= Rafael Montes =

Rafael Montes (November 27, 1923 – January 8, 2012) was a Salvadoran physician and operatic tenor.

==Biography==
Montes was born in San Salvador. He was the son of Rosario Lemus de Montes and Dr. Baltazar Montes, founder of the Hospital Bloom, Medical College of El Salvador and the School of Nursing. As a fourth-year medical student he decided to follow his true passion: music. He began to perform in his native country, Guatemala and Nicaragua in events organized by Iris Sol, a well known singing instructor in the country at the time. Through his efforts he was able to be accepted into the San Francisco Opera in California. While in San Francisco he met singing master Bellini who saw great potential in the young Rafael and gave him a scholarship to train under him. Under Bellini he was able to perfect his vocal techniques but also received training in composing works, stage performing and singing operas, operettas and zarzuelas.

Later, he met Francis Bloem, president of the Beverly Hills performing arts company, who saw his potential and sent him to a singing contest in New Orleans, where Montes won third place. He was pleasantly surprised as he was invited to perform at the 20th anniversary commemoration of the bombing of Pearl Harbor at the Disneyland Hotel in Los Angeles on December 7, 1961. He performed the only musical number, accompanied on piano by Bloem.

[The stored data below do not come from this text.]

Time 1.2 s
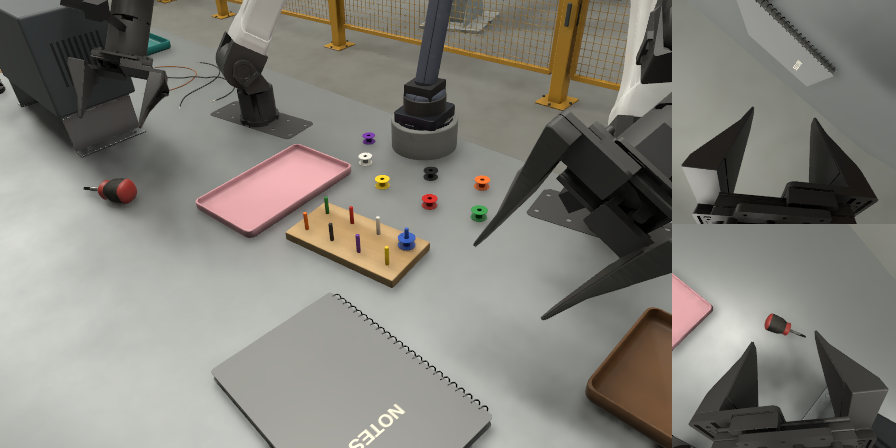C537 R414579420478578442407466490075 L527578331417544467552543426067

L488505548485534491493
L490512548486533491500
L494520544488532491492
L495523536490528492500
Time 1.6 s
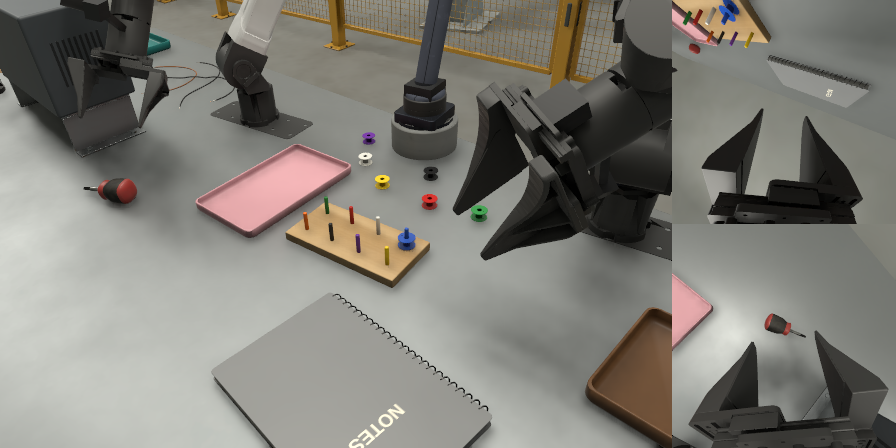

His later performances took him to various U.S. locations, Argentina and other Latin American countries. In addition to his role as a dramatic tenor, musician, guitarist, composer, voice coach and music teacher he was also the founder of the Opera of El Salvador, which even in its early years boasted 80 members and a group of soloists. He was also the director of culture of the Universidad Nacional (1977-1979) and later founded the trio Mangoré .

==Awards and recognition==
Plaque of honor at the Cultural Center of El Salvador in 2004, Cultural prize, Recognition by Lic. Antonia Portillo de Galindo specializing in Voice, Channel 4 TV awards (El Salvador) in 2008, as well as numerous other awards for developing his students.

==Later life==

He married Zoila Yolanda Diaz, who was also a singer in the 1940s and 1950s. He had five children with her: Nora, Yolanda, Anabella, Marlene and Gina.